[Qemu-devel] [RFC PATCH v2] qmp.py: Fix exception parsing partial JSON

Philippe Mathieu-Daudé posted 1 patch 5 years, 9 months ago
Patches applied successfully (tree, apply log)
git fetch https://github.com/patchew-project/qemu tags/patchew/20180606192731.6910-1-f4bug@amsat.org
Test checkpatch passed
Test docker-mingw@fedora passed
Test docker-quick@centos7 passed
Test s390x passed
scripts/qmp/qmp.py | 13 ++++++++++---
1 file changed, 10 insertions(+), 3 deletions(-)
[Qemu-devel] [RFC PATCH v2] qmp.py: Fix exception parsing partial JSON
Posted by Philippe Mathieu-Daudé 5 years, 9 months ago
The readline() call returns partial data.
Keep appending until the JSON buffer is complete.

This fixes:

    $ scripts/qmp/qmp-shell -v -p /tmp/qmp.sock
    Traceback (most recent call last):
      File "scripts/qmp/qmp-shell", line 456, in <module>
        main()
      File "scripts/qmp/qmp-shell", line 441, in main
        qemu.connect(negotiate)
      File "scripts/qmp/qmp-shell", line 284, in connect
        self._greeting = super(QMPShell, self).connect(negotiate)
      File "scripts/qmp/qmp.py", line 143, in connect
        return self.__negotiate_capabilities()
      File "scripts/qmp/qmp.py", line 71, in __negotiate_capabilities
        greeting = self.__json_read()
      File "scripts/qmp/qmp.py", line 85, in __json_read
        resp = json.loads(data)
      File "/usr/lib/python2.7/json/__init__.py", line 339, in loads
        return _default_decoder.decode(s)
      File "/usr/lib/python2.7/json/decoder.py", line 364, in decode
        obj, end = self.raw_decode(s, idx=_w(s, 0).end())
      File "/usr/lib/python2.7/json/decoder.py", line 380, in raw_decode
        obj, end = self.scan_once(s, idx)
    ValueError: Expecting object: line 1 column 3 (char 2)

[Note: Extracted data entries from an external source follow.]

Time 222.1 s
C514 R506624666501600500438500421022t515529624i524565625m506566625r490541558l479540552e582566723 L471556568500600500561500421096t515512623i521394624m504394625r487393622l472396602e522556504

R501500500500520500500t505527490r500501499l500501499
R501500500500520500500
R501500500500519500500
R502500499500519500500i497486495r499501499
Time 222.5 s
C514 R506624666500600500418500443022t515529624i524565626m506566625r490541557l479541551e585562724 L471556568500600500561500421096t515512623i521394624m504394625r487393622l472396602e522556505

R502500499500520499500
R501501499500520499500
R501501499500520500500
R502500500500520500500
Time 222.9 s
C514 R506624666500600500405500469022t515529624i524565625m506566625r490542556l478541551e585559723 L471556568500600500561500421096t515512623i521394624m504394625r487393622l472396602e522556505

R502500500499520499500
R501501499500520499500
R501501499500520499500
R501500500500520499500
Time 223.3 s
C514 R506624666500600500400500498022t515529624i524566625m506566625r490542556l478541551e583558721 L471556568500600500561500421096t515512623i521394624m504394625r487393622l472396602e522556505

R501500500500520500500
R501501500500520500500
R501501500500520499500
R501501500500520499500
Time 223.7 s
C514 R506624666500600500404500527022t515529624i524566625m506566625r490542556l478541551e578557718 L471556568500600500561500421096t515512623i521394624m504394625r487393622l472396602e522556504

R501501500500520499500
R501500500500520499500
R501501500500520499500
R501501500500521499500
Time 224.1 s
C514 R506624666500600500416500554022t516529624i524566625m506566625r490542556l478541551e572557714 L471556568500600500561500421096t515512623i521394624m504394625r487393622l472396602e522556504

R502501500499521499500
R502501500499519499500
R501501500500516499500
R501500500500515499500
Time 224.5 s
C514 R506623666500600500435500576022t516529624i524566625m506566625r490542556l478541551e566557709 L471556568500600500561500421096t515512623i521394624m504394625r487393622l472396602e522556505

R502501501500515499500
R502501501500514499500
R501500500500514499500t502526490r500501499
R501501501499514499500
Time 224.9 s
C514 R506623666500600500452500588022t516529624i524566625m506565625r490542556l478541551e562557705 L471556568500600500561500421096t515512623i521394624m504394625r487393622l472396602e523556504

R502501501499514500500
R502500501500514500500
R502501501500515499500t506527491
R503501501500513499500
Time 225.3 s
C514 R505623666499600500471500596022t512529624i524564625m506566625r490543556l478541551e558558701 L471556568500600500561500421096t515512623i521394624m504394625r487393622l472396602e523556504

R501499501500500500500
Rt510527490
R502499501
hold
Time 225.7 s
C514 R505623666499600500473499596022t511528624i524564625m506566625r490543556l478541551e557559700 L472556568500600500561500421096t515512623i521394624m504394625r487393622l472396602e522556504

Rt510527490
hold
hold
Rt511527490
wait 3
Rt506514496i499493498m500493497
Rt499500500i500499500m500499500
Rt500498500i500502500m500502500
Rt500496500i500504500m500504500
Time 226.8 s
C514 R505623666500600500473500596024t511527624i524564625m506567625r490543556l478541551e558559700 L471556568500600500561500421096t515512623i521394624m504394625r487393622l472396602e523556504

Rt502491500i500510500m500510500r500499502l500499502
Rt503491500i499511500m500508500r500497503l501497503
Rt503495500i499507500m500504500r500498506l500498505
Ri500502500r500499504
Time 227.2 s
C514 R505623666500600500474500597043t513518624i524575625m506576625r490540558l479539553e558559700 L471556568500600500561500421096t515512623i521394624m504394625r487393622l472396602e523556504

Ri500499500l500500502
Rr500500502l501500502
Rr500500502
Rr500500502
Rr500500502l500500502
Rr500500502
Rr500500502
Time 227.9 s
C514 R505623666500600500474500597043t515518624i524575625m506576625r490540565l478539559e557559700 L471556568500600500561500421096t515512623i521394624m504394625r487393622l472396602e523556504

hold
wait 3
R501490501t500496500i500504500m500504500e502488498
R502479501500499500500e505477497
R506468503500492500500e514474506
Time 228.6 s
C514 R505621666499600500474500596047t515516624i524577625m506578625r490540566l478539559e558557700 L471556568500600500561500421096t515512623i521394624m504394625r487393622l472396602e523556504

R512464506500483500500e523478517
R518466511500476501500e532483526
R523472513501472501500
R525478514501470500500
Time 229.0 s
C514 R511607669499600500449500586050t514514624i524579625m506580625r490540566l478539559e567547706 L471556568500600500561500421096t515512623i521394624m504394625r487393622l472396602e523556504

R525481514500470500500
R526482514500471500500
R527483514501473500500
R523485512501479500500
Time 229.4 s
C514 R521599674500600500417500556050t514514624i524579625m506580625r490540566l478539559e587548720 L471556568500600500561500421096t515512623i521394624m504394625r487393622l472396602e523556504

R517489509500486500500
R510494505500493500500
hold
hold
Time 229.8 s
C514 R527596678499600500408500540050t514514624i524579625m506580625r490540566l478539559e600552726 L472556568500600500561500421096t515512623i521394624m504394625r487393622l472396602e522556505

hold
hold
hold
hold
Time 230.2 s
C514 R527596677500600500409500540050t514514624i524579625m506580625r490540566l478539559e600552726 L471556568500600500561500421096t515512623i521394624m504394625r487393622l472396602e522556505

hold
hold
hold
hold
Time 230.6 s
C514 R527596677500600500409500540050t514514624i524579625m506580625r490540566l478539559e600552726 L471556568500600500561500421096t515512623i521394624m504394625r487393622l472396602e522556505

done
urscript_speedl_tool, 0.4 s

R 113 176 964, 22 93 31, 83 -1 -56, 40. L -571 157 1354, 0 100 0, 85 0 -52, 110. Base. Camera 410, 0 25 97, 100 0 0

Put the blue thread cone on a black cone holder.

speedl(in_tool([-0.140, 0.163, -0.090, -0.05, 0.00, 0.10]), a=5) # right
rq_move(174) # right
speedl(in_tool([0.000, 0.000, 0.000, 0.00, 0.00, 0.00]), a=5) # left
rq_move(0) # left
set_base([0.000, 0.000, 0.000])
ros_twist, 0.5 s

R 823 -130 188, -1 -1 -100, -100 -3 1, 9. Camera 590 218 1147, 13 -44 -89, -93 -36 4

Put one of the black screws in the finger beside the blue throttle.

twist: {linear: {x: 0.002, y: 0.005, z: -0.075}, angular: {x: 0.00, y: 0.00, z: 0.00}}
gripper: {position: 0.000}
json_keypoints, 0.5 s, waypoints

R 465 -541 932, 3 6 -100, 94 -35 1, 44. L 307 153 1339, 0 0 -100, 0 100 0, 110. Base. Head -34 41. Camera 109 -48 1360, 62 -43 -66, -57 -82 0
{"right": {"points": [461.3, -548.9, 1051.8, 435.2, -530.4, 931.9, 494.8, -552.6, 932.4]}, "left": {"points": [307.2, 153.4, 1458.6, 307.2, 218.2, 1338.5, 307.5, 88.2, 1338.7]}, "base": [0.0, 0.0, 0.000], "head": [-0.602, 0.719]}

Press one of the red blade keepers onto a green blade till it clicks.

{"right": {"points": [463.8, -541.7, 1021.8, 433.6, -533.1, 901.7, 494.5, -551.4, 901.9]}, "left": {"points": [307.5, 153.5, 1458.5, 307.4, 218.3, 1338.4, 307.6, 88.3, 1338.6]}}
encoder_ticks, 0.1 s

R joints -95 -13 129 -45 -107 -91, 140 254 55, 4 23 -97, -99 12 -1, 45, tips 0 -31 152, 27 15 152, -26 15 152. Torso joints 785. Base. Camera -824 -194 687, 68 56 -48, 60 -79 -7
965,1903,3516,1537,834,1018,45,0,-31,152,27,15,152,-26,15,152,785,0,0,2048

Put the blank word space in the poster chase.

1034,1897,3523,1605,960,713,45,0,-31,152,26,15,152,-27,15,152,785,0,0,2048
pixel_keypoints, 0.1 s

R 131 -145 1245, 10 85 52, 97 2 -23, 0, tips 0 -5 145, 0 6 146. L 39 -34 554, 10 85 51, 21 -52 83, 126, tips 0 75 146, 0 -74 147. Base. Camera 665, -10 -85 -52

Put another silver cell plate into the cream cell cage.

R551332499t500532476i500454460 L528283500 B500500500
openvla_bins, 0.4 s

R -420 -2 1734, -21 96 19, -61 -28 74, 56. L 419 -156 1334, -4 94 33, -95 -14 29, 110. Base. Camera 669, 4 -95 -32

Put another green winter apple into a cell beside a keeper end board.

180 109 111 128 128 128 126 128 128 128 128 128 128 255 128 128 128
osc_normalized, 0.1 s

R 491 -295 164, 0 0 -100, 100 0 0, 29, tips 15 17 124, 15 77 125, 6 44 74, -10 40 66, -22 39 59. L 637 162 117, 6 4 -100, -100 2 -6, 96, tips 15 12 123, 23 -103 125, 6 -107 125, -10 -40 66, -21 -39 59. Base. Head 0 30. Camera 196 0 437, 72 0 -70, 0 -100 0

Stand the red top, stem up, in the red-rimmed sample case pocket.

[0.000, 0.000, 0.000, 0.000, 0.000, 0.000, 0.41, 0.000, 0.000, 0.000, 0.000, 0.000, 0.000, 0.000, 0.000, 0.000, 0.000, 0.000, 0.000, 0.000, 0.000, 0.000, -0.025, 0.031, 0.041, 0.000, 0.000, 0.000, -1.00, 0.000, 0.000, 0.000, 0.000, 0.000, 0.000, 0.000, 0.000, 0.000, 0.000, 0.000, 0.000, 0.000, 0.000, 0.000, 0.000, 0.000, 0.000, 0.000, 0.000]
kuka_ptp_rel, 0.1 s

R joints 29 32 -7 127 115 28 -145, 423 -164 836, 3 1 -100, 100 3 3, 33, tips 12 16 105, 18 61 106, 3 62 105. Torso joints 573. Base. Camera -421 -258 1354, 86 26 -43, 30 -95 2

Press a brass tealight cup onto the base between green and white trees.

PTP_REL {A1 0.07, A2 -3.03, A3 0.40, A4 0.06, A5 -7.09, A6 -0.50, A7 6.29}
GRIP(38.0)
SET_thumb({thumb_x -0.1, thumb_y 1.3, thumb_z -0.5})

Signed-off-by: Philippe Mathieu-Daudé <f4bug@amsat.org>
---
Since v1:
- addressed Daniel review: clean data after json.loads() succeeds
- add a XXX comment

Daniel suggested this is due to blocking i/o.

I'm sure there is a nicer/more pythonic way to do this, but this works for me,
sorry :)

 scripts/qmp/qmp.py | 13 ++++++++++---
 1 file changed, 10 insertions(+), 3 deletions(-)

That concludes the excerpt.